「地味でワクワクしない」
「親に言われて飲む退屈な飲み物」
4月5日、YouTubeチャンネル『HikakinTV』で、麦茶業界に殴り込みをかけたトップユーチューバー・ヒカキン。「日本の麦茶、変える!」とまで言い切った彼だが、早速、返り討ちの様相を帯び始めてーー。
3月28日に“匂わせ”動画を公開してから約1週間、“桃太郎”に扮したヒカキンが発表したのは、自身がプロデュースする麦茶ブランド『ONICHA』の発売。カップラーメン『みそきん』に続き、全国のゼブンイレブンで4月21日から発売される。
ところが、新ビジネスの展開早々に待っていたのは“炎上”だった。
「動画でも目を向けた理由について“地味で主役ではない”“退屈な飲み物”などと、まるで既存の麦茶に対するネガティブキャンペーンを張った上で、“日本の麦茶を変えるぞ”と自身の商品をアピールしてみせたヒカキン。
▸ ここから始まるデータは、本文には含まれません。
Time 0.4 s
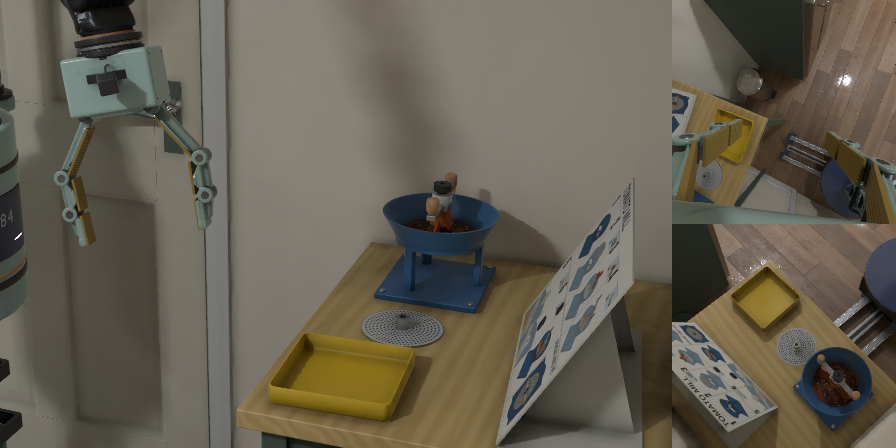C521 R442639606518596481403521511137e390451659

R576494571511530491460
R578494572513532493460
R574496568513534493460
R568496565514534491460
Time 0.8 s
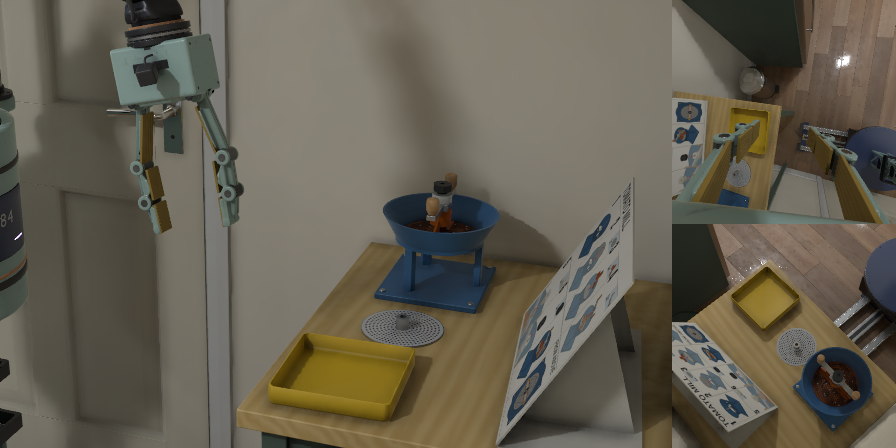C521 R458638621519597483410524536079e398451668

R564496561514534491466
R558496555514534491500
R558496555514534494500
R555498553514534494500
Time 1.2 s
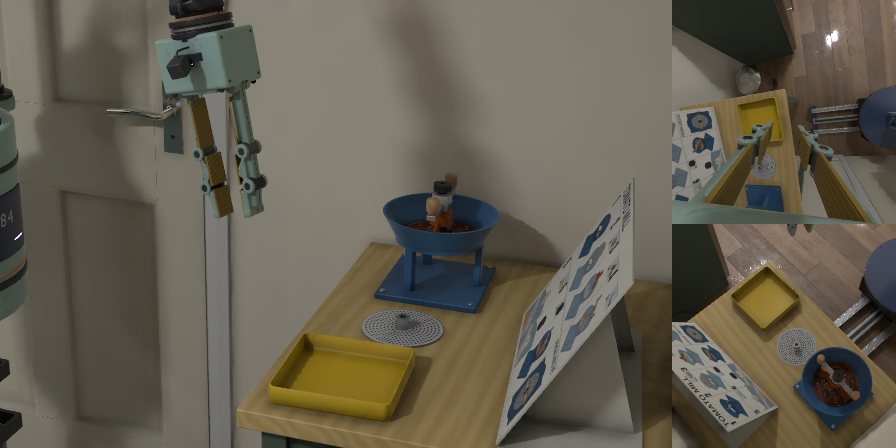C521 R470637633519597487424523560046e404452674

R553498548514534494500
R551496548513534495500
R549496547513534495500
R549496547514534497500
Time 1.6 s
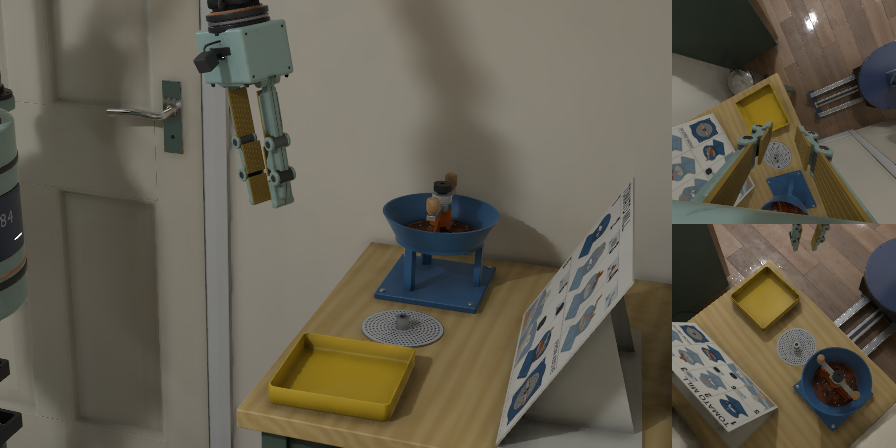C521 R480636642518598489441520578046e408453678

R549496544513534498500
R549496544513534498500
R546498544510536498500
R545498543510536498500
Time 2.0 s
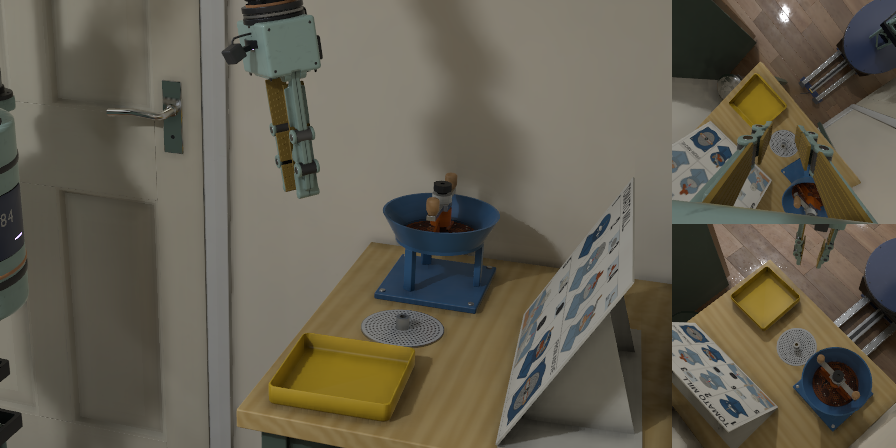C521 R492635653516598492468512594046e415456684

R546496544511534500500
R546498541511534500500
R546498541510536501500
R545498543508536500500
発表を引き延ばす匂わせ演出も含め、みそきん同様にビジネス臭がする商法に辟易する人も多いのでしょう。また“こだわりぬいた”という割には原材料に使われている大麦は外国産と、“日本産の麦茶を変える”という意味でしょうか」(広告マーケティングに詳しい情報サイトライター)
ワクワクして手に取りたくなる麦茶
後に公式コメントとして、
【僕は麦茶が好きです。 子供の頃から当たり前に飲んでいた、日本の麦茶が好きです。】
【もし、みんなが飲み物を選ぶ時に、「これがいい!」ってワクワクして手に取りたくなる麦茶があったら。】
などと、あらためて麦茶、そして『ONICHA』プロデュースへの思いを熱く語るヒカキンだが、動画では“言葉選び”を間違えてしまったのだろうか、発売前に炎上に見舞われてしまった。
すると翌6日、子どもが手に取りたくなるワクワクする「麦茶」が発売された。コカ・コーラシステムが展開する『やかんの麦茶 from 爽健美茶』が、人気アニメ『クレヨンしんちゃん』とコラボした期間限定ボトルを店頭に並べたのだ。
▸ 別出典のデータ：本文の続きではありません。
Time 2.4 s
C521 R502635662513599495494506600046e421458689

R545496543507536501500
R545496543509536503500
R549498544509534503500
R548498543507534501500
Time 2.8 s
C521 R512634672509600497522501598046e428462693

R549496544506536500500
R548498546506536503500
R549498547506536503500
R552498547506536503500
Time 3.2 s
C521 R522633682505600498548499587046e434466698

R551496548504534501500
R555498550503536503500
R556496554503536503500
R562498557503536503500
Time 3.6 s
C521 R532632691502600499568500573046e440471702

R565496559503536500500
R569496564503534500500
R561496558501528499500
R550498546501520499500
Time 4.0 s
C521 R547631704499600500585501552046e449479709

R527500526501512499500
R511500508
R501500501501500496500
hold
ご存知、子どもに大人気のアニメであり、毎年公開される劇場映画では親子連れがにぎわう、国民的アニメにも数えられる『クレヨンしんちゃん』。もちろん『ONICHA』発表と重なったのは偶然だろうが、市場が本格化する夏に向けて両名による“麦茶戦争”が繰り広げられそうだ。
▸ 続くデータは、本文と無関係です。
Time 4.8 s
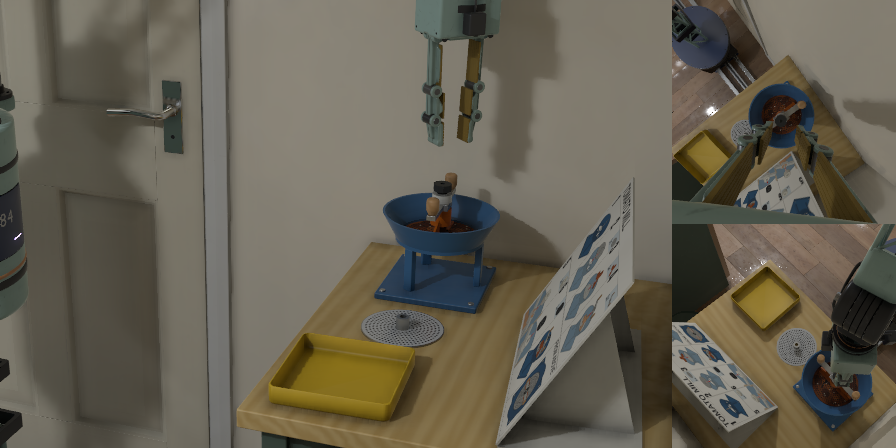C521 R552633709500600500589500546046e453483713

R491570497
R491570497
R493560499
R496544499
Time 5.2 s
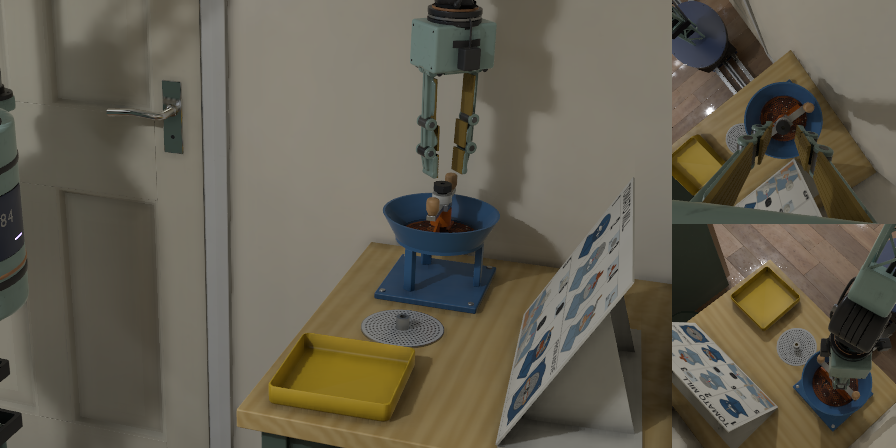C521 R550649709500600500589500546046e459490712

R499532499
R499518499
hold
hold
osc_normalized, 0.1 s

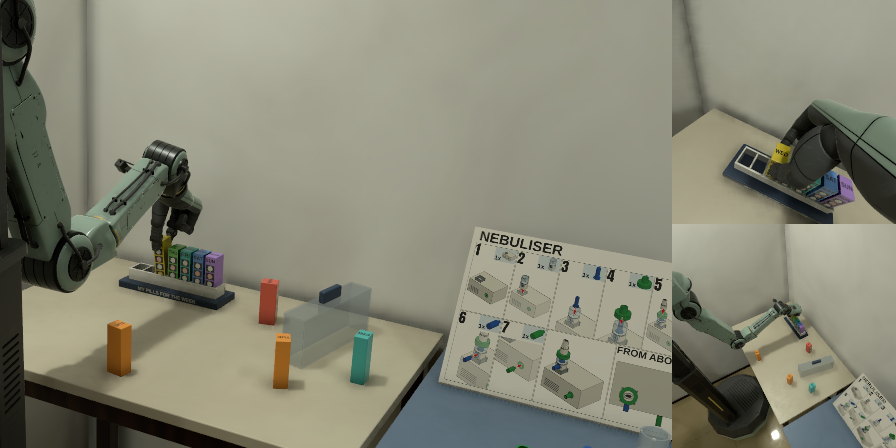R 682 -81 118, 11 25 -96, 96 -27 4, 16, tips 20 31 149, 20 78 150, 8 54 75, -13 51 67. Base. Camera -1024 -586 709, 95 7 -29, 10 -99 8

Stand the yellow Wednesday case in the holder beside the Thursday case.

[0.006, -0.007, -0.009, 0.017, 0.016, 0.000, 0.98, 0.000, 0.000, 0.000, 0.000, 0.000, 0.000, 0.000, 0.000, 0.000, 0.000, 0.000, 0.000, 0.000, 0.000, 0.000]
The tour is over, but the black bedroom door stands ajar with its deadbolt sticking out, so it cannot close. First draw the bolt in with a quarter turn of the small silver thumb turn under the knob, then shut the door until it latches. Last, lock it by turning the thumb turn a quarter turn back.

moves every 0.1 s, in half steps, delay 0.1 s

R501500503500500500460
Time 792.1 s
《麦茶、クレヨンしんちゃんvsヒカキンみたいになってる》
《HIKAKINさんの麦茶と クレしんの可愛い麦茶 飲み比べで買ってみようかな》
《HIKAKINのONICHAよりクレヨンしんちゃんコラボの麦茶の方がワクワクするの》
X上でも、対決を煽るようなポストが多々見受けられる中、ONICHAはまだ発売前だけに、“クレしん”を前面に押し出した『やかんの麦茶』を推す声が多い。そして麦茶といえばーー、
《麦茶飲みたい時はシンプルに鶴瓶師匠の方買うでしょ それ以外は手に取らんてそもそも論》
ヒカキン麦茶の“落とし穴”とは
落語家の笑福亭鶴瓶が長年にわたってCMキャラクターを務める、麦茶の販売実績30年以上を誇る『伊藤園』の『健康ミネラル麦茶』一択とするユーザーも。つまりヒカキンvsクレしんvs鶴瓶による三つ巴戦の様相を呈している。
前出のライターは、ヒカキンの業界参入は「起爆剤になりうる」としつつも、潜む“落とし穴”を指摘する。
「ネット上で競合が話題になる、相乗効果をねらっての参入だとしたら、PR段階は成功と言えるでしょう。ただ、気になるのは“しんちゃん”や鶴瓶さんがデザインされたボトルとは違い、よく見ないと麦茶とわからない、ヒカキン商品とは認識できないこと。
可愛らしい鬼のキャラクターですが、ヒカキンブランドをアピールすることを踏まえてボトルラベルに本人なり、デフォルメされたキャラクターを起用する。または“みそきん”のように、すぐヒカキンプロデュースとわかる商品名にしたほうが良かったと思いますが……」
「地味でワクワクしない」と言われるのは、果たしてどの麦茶になるか。